| steep_descent | R Documentation | 
Function minimization by steepest descent.
steep_descent(x0, f, g = NULL, info = FALSE,
              maxiter = 100, tol = .Machine$double.eps^(1/2))
| x0 | start value. | 
| f | function to be minimized. | 
| g | gradient function of  | 
| info | logical; shall information be printed on every iteration? | 
| maxiter | max. number of iterations. | 
| tol | relative tolerance, to be used as stopping rule. | 
Steepest descent is a line search method that moves along the downhill direction.

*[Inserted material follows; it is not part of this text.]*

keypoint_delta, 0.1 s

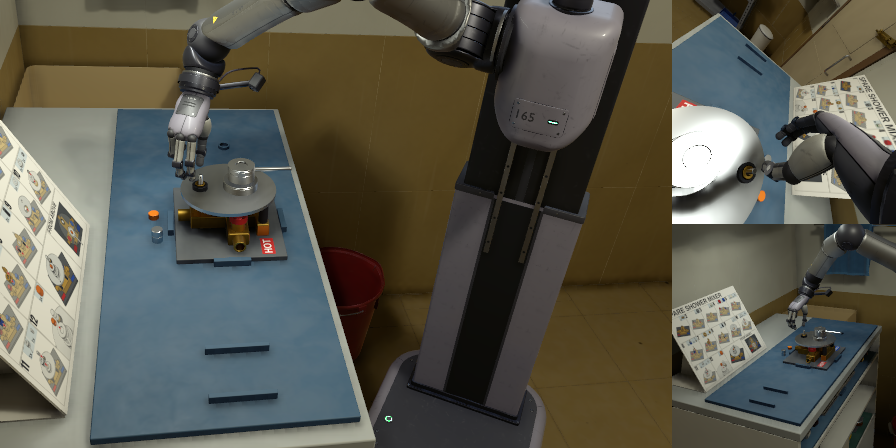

List with following components:
| xmin | minimum solution found. | 
| fmin | value of  | 
| niter | number of iterations performed. | 
Used some Matlab code as described in the book “Applied Numerical Analysis Using Matlab” by L. V.Fausett.
Nocedal, J., and S. J. Wright (2006). Numerical Optimization. Second Edition, Springer-Verlag, New York, pp. 22 ff.
fletcher_powell
##  Rosenbrock function: The flat valley of the Rosenbruck function makes
##  it infeasible for a steepest descent approach.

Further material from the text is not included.